The objective of the invention is to improve a generic method so that the structural assembly required for performing the method and the control is simplified.
Said objective is achieved by a method of the aforementioned kind according to the invention having the features of claim 1.
In the method according to the invention thus an electric motor operated control valve is used which is constantly controlled by the controller, i.e. by means of the controller the electric motor operated control valve dependent on the system pressure is always driven automatically into the optimal position. At the start up of a device for performing the method thus no restrictors or the like need to be adjusted as it is completely unnecessary to use a restrictor. Only the controller of the target pressure of the system is defined. Pressure shocks in the system are avoided as the electric motor operated control valve closes and opens slowly.

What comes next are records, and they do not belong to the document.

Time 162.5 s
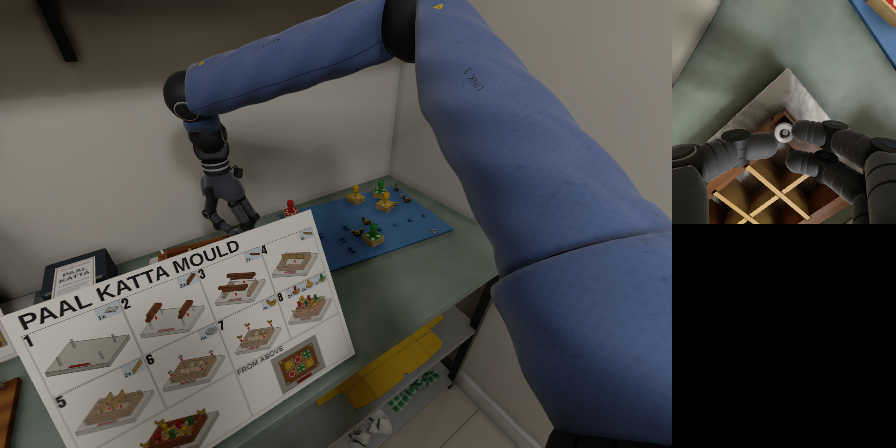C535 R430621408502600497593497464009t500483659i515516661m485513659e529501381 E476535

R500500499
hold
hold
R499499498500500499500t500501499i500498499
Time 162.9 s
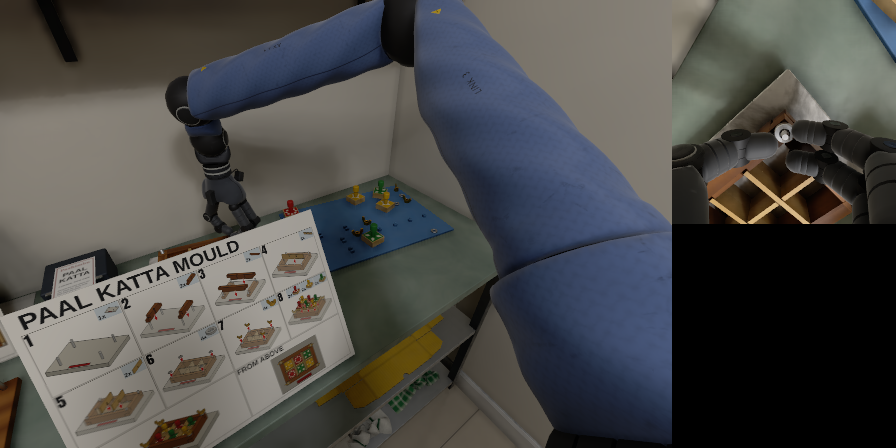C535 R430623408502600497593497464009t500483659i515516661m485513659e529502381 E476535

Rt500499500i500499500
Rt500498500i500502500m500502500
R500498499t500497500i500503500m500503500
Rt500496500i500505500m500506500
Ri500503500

Electric motor operated control valves, for example electric motor operated ball valves, are known in principle for use in pipelines e.g. from DE 44 25 698 B4.
Particularly preferably, an electric motor operated ball valve is used as a control valve. Such an electric motor operated ball valve operates independently of dirt, as is usually the case in heating circuits, i.e. such a ball valve is also suitable for dirty media.

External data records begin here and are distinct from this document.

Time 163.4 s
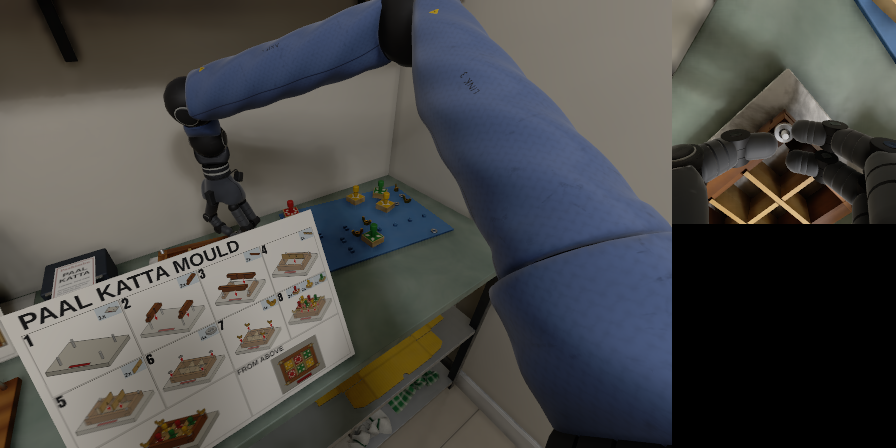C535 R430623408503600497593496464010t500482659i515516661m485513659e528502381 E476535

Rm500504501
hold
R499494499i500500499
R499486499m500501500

Depending on the size of the closed water cycle, according to one embodiment it is possible that in the inlet of the device two parallel electric motor operated control valves are used and in the outlet two parallel pumps are used.

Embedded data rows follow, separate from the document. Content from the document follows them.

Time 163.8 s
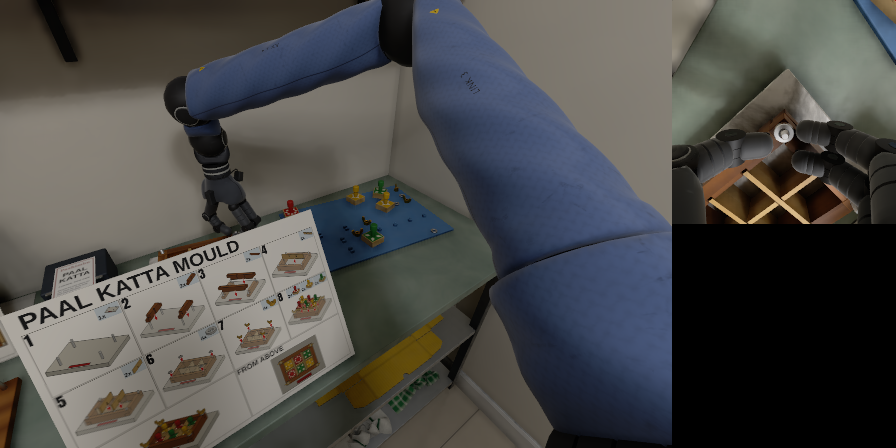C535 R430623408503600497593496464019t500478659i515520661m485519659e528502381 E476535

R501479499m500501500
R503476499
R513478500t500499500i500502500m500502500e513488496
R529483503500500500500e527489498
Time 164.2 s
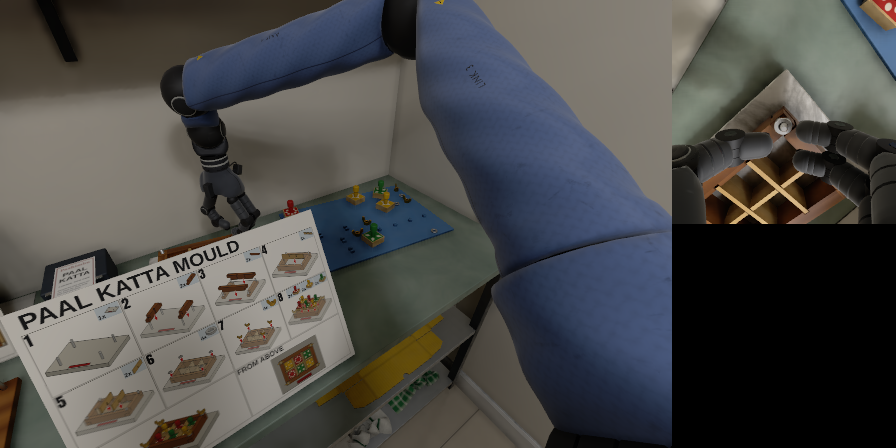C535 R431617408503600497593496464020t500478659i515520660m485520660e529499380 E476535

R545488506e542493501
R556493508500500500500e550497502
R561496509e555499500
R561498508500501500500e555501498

It is possible that the container is used both for degassing and also for pressure control, alternatively it is also possible to use one container for degassing and a further container for pressure control, wherein preferably both containers are connected via a common electric motor operated control valve.
In one embodiment it is possible to use an electric motor operated control valve in each container inlet respectively.
The invention is explained by way of example in more detail in the following with reference to the drawings. In the latter:
Fig. 1 shows a schematic diagram of a device for performing the method according to a first embodiment and
Fig. 2 shows a device according to a second embodiment. A device for pressure control and/or degassing in a closed water cycle comprises an inlet 1 and an outlet 2 for connecting to the not shown water cycle, which for example can be a heating circuit. The inlet 1 leads into at least one container 3 for degassing and/or pressure control. The outlet 2 is also connected to the container 3.
The device comprises an electronic controller denoted generally by the number 4, which in the shown embodiment is connected via different control lines to different system components. Thus a pressure sensor 5 is arranged firstly in the inlet 1, which is connected via a control line 5a to the controller 4. Furthermore, in the inlet 1 downstream of the pressure sensor 5 an electric motor driven control valve, preferably a ball valve 6, is arranged, the electric motor 7 of which is connected via a control line 7a to the controller 4.
Furthermore, the controller 4 is connected via a control line 8a to a pump 8 in the outlet 2. Lastly, the container 3 can be provided with a filling level control sensor 9, which is connected via a control line 9a to the controller 4.
Furthermore, a dirt trap 10 is provided in the inlet 1, preferably in front of the electric motor operated control valve 6, and a check valve 11 is provided in the outlet 2 downstream of the pump 8. Furthermore, compensators 12 are arranged in both the inlet 1 and the outlet 2.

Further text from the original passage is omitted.